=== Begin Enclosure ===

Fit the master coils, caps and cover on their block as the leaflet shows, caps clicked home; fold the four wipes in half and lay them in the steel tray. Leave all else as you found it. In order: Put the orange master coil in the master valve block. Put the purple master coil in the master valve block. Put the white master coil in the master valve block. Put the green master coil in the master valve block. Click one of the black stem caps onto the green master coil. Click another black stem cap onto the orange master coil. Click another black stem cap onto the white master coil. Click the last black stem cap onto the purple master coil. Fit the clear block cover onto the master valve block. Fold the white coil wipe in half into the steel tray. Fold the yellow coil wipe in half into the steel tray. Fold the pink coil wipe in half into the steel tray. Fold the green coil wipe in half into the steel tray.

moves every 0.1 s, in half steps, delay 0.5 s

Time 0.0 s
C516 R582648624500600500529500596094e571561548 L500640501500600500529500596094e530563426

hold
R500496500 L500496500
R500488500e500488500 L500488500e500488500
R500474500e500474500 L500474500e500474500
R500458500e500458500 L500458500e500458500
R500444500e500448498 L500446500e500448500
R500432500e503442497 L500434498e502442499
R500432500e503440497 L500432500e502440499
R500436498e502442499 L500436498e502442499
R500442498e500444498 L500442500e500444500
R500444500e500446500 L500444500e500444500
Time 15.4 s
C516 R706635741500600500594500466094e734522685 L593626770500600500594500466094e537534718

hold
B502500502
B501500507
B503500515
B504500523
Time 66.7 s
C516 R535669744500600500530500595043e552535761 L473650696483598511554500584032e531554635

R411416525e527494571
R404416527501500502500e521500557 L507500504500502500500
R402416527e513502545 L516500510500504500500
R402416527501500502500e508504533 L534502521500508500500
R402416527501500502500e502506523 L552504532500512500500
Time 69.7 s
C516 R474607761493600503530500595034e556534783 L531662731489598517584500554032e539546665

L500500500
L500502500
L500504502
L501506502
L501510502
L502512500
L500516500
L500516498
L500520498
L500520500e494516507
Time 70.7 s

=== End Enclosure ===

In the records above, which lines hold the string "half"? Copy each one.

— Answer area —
Fit the master coils, caps and cover on their block as the leaflet shows, caps clicked home; fold the four wipes in half and lay them in the steel tray. Leave all else as you found it. In order: Put the orange master coil in the master valve block. Put the purple master coil in the master valve block. Put the white master coil in the master valve block. Put the green master coil in the master valve block. Click one of the black stem caps onto the green master coil. Click another black stem cap onto the orange master coil. Click another black stem cap onto the white master coil. Click the last black stem cap onto the purple master coil. Fit the clear block cover onto the master valve block. Fold the white coil wipe in half into the steel tray. Fold the yellow coil wipe in half into the steel tray. Fold the pink coil wipe in half into the steel tray. Fold the green coil wipe in half into the steel tray.
moves every 0.1 s, in half steps, delay 0.5 s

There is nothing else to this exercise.